Moderate and progressive voices chimed in too. Some, like Rachel Held Evans, commented on the irony of the SBC comparing their anti-marriage equality fight to abolitionism given the denomination’s troubled pro-slavery history. Others addressed another irony: that the Southern Baptists would hold a conference on sexuality where every speaker was straight. Even our own Zachary Hoag correctly exposed the illogical nature of JD’s comments – discrimination is comparable to liberation, really? Hoag suggests that perhaps folks like JD would do well to have a gay friend or two.
It wouldn’t have hurt for JD to have tipped his hat to the historical irony of his remarks. While at it he could have also portrayed at least a bit more public humility. Of course, having put on the panel one (or more) LGBT persons or the closest thing you can get to an ally in the SBC would have also scored the SBC some points. But ultimately, I don’t think the real problem with JD’s comments was historical myopia or political hastiness; or that his comments exposed a lack of representation at the conference and on the panel. I’m behind JD on the need for more prophetic preaching. His preaching and the ministries of The Summit Church have provided good prophetic critiques of evangelicalism’s tendency to make faith only about personal piety divorced from mercy and compassion.
But that doesn’t get JD and the SBC off the hook, though. I believe that these media commentaries and the issues they’ve raised are symptoms of a deeper crisis, a crisis of imagination. JD and the SBC showcase a displacing imagination. JD draws on the experiences of another to make an analogy about preaching. But his is a distorted use of their experiences.
First, he distorts the African American experience. Abolitionist preaching in the 19th century was not a matter of popularity; it was a matter of life or death. And not just any kind of death. This was the racist, torturous disposal of black bodies and even white allies. Neither JD’s nor any other white male in the SBC’s life is on the line for “preaching against homosexuality.” JD and other SBC pastors might lose a few members here and there, maybe receive some public criticism, but never will they endure a torturous death.
He also distorts the experience of the LGBT community.
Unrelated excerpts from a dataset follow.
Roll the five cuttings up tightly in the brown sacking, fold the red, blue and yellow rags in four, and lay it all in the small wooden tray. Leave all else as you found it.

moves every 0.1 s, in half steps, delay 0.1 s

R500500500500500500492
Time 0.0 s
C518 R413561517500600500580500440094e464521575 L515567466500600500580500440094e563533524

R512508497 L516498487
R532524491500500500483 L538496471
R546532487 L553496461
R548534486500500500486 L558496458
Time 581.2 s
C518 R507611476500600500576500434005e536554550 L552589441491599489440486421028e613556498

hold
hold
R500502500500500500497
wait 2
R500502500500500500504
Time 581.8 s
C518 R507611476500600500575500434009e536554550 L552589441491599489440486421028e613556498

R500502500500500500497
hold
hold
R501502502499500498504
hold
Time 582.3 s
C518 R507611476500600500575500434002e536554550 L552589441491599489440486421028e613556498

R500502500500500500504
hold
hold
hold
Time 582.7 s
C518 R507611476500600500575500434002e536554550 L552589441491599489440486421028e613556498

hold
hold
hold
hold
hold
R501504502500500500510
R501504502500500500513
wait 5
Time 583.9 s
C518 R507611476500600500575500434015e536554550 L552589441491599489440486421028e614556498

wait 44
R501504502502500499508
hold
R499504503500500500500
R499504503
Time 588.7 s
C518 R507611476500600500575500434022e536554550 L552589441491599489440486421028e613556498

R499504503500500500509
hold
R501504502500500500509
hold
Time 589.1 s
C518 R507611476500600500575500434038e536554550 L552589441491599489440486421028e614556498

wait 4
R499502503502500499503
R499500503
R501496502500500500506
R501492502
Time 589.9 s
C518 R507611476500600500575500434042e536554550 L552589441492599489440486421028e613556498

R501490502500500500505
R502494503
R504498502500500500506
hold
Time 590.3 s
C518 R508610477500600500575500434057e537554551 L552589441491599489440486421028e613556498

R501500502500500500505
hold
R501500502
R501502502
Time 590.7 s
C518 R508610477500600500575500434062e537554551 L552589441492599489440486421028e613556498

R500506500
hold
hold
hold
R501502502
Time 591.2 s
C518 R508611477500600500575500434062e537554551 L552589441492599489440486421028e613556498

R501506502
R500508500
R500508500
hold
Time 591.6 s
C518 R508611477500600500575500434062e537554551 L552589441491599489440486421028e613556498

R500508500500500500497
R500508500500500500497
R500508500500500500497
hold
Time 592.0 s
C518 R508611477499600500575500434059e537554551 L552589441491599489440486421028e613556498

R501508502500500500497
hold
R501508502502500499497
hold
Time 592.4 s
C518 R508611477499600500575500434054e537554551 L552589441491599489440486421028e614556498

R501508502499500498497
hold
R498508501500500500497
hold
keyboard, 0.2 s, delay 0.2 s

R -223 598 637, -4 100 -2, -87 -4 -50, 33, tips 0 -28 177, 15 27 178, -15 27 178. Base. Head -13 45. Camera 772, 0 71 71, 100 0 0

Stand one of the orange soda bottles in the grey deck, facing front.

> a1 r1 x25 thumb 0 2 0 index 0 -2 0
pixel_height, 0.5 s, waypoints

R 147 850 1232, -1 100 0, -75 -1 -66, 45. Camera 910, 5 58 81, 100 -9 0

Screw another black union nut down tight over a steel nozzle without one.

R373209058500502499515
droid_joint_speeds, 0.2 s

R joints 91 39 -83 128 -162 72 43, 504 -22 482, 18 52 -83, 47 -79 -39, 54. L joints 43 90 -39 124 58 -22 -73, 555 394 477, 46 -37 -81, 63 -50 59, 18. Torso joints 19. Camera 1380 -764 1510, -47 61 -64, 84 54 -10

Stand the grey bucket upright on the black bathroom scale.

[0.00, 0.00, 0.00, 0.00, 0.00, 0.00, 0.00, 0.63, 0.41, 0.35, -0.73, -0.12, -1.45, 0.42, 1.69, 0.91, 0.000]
Just how does one go about preaching against homosexuality? How do you preach against an attraction that countless LGBT persons spend years denying, wishing and praying away to no avail? The pejorative and inaccurate use of the word “homosexuality” escapes JD. Maybe he has in mind something like this: “Don’t be attracted to who you are attracted!” Good luck with that one.
JD draws upon the narratives of African American and LGBT experiences, but he does this by displacing these communities; their voices are rendered silent. African Americans and LGBT persons are at once made visible and invisible. And the character of their visible invisibility is mangled by both JD’s distortions and few words given to their stories. The irony is that JD’s distorted brevity – his “silence,” if you will – is an approval, announcing theological intelligibility and homiletical courage. The silence of the African American and LGBT communities is a refusal, announcing inferiority and incapacity. JD obviously cannot imagine a theological appropriation of their stories and experiences as authentic theological reflection. But instead of not speaking, or speaking with hesitation, he speaks for them!
Of course I believe that JD unconsciously wields this displacing imagination, but this only makes matters worse. Displacement is wielded inside of JD’s theological discourse on the prophetic meaning of Jesus’ lordship, unmasking the depths of the impoverishment of Western Christian formation. Theology aids and abets JD’s displacing imagination. His theology and politics are bound together. Turns out he can’t separate the two so easily.
So how is JD so confident he’s right about the gospel?
This is the displacing power of whiteness, of the racial imagination on display.